2011 September

European Banks Reject IMF Estimates

European bankers and politicians as well, have rejected a call by the International Monetary Fund (IMF) that the banks need 200 billion euros ($290 billion U.S. dollars) in new capital to ease the sovereign debt losses in the euro zone. The IMF estimate is much higher than the bank’s estimates of capital needs following a stress test in July.

IMF chief Christine Lagarde released a statement on Saturday calling for mandatory capitalization of European banks to prevent a world wide recession. This has raised questions as to whether the European banks have raised enough capital to withstand a downturn in the European economies as well as worldwide.

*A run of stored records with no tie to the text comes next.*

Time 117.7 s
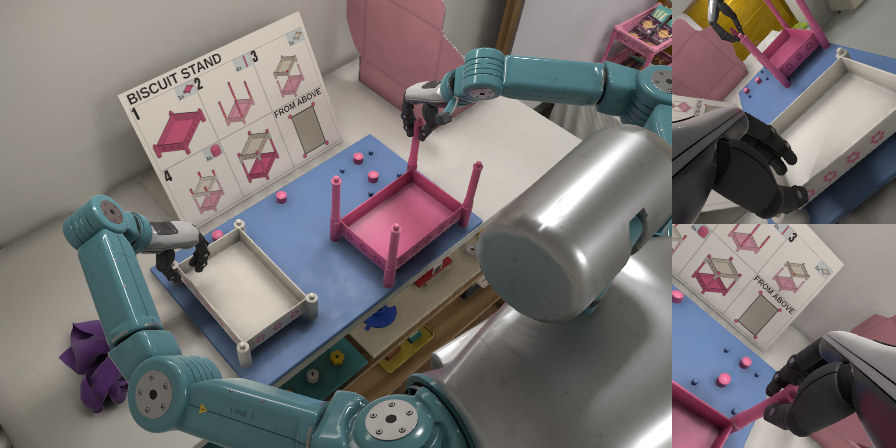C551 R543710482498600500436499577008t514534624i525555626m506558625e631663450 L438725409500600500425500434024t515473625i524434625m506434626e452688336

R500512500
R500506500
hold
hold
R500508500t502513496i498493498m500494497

The European Commission said it sees no need for drastic action since the release of the stress-test results. “Our analysis of the situation hasn’t changed, it is in fact shared by the member states. We did have an in-depth discussion when the results of the stress tests for banks were presented and this our diagnosis and there is no reason to change it now,” Commission spokesman Amadeu Altafaj told a regular briefing.

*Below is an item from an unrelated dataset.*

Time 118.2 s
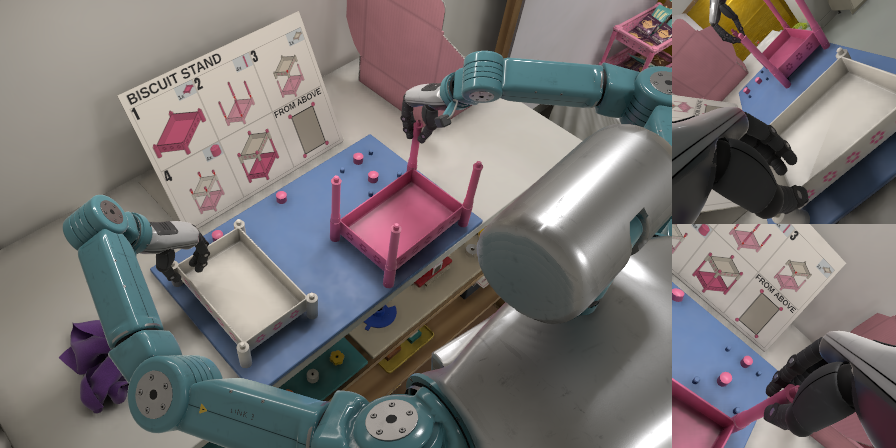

Governments in the euro zone and The European Central Bank disagree with the IMF. They believe the IMF estimates were met using questionable methodology. Officials from German banks insist there is no immediate need to inject capital into German banks. France has also taken a similar stance according to French Budget Minister, Valerie Pecresse. “French banks are now better capitalized than a year ago; they passed stress tests which were extremely tough less than a month ago. I don’t think there is any cause for worry over French banks,” she said at an event on Thursday.

European bank shares traded slightly lower on the STOXX 600 European Banking Index while bank to bank lending rates edged slightly higher. There are still concerns among investors about the European banks and the economies within the euro zone. The ultimate question is how will Europe deal with the sovereign debt crisis it now faces.

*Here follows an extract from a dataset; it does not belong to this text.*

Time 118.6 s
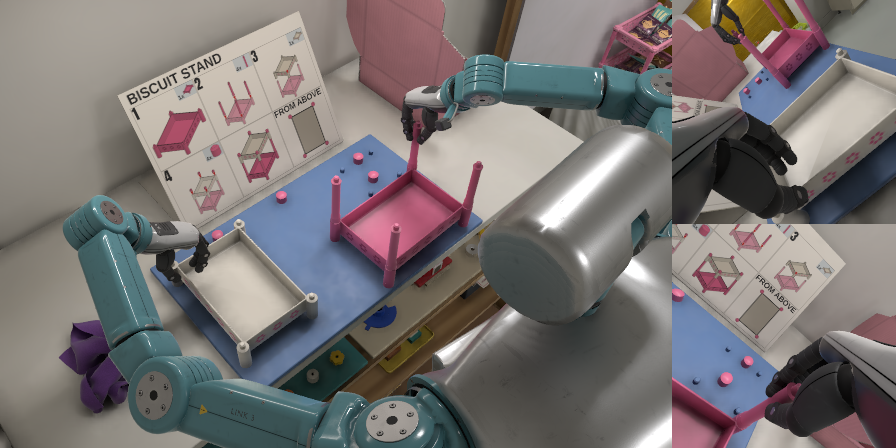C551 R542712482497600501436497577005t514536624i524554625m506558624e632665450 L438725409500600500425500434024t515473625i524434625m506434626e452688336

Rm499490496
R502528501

Brazil’s Central Bank Unexpectedly Cuts Overnight Lending Rate

In a surprising move, Brazil’s Central Bank just announced that it is cutting its Selic (overnight) lending rate from 12.5% to 12%. One interesting piece in the bank’s statement reads “Reevaluating the international scenario, the committee considers that there has been substantial deterioration, shown by, for example, generalized and large reductions in growth projections for the principal economic blocks.”

The committee goes on to say it “understands that the complexity surrounding the international environment will contribute to the intensification and acceleration of the current process of moderation of domestic activity, which has already manifested itself, for example, in the reduction of growth forecasts for the Brazilian economy.”

Basically what this means is that Brazil is devaluing their currency. This is a big deal because the Brazilian economy is pretty big, this isn’t some developing or third world country doing this. The news is sure to rattle the markets in developing nations as well as those in developed nations. Definitely something the average investor did not want to see going into the long Labor Day Weekend.

Here’s the full translated statement:

“The monetary policy committee decided to reduce the Selic rate to 12.00 percent per year, without bias, with five votes in favor of the cut and two votes to keep the Selic rate at 12.50 percent. Reevaluating the international scenario, the committee considers that there has been substantial deterioration, shown by, for example, generalized and large reductions in growth projections for the principal economic blocks. The committee understands that this increases the chances that restrictions that are today seen in various mature economies will prolong themselves for a longer period than expected. The committee also notes that in these economies, there appears to be limited space for the utilization of monetary policy and that a restricted fiscal scenario prevails. Therefore, the committee understands that the international scenario shows a bias toward disinflation on the relevant horizon.

“For the committee, the transmission of foreign developments to the Brazilian economy could materialize through various channels, among them the reduction of trade, moderation of investment flows, more restrictive credit conditions and worsening consumer and business sentiment. The committee understands that the complexity surrounding the international environment will contribute to the intensification and acceleration of the current process of moderation of domestic activity, which has already manifested itself, for example, in the reduction of growth forecasts for the Brazilian economy. Therefore, on the relevant horizon, the balance of risks for inflation becomes more favorable. Furthermore, the revision of the outlook for fiscal policy also points in that direction.

“In this context, the committee understands that by mitigating at this moment the effects coming from a more restrictive global environment, a moderate adjustment of the basic rate is consistent with a scenario of convergence of inflation to the target in 2012.
The committee will attentively monitor the evolution of the macroeconomic environment and developments on the international scene to define the next moves in its monetary policy strategy.”